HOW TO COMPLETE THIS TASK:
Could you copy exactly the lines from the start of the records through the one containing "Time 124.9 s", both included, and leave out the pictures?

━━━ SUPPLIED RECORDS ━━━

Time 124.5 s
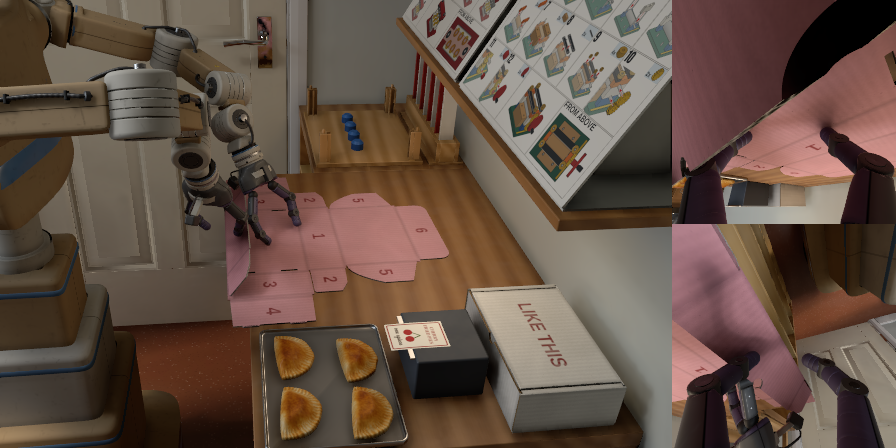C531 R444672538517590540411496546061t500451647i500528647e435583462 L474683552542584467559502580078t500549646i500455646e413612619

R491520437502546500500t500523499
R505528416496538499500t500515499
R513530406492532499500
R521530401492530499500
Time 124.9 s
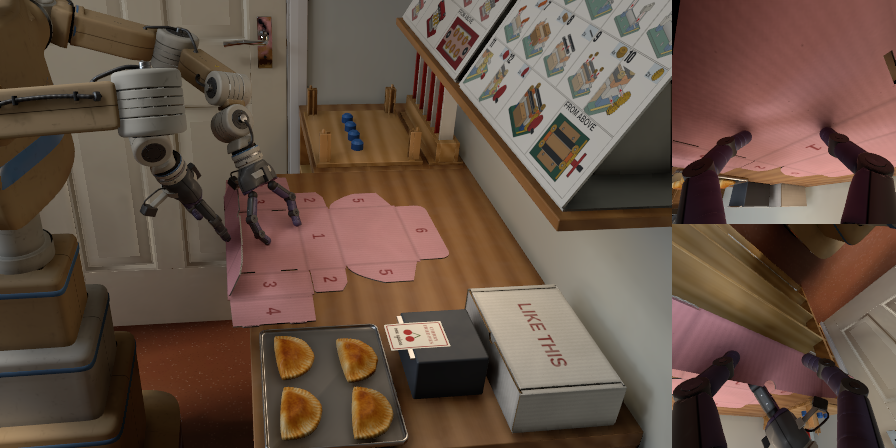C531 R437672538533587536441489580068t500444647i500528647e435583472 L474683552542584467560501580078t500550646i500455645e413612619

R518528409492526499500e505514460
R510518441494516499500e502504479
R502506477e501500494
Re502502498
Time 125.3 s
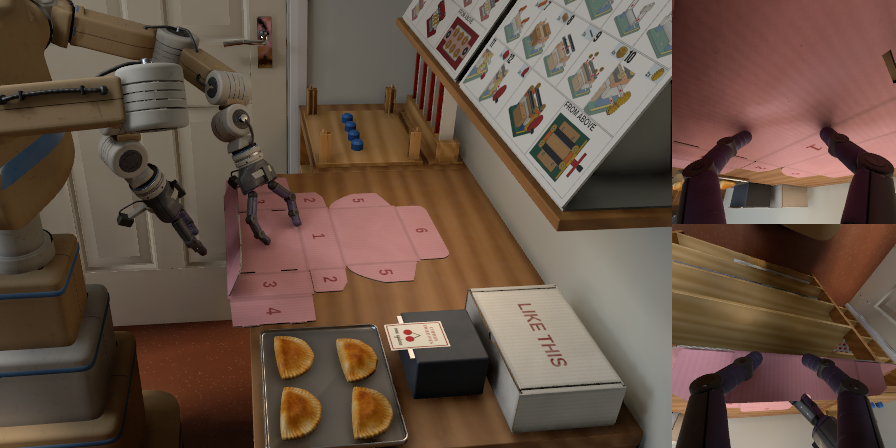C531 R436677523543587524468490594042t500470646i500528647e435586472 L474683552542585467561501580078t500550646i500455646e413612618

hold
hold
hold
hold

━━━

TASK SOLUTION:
Time 124.5 s
C531 R444672538517590540411496546061t500451647i500528647e435583462 L474683552542584467559502580078t500549646i500455646e413612619

R491520437502546500500t500523499
R505528416496538499500t500515499
R513530406492532499500
R521530401492530499500
Time 124.9 s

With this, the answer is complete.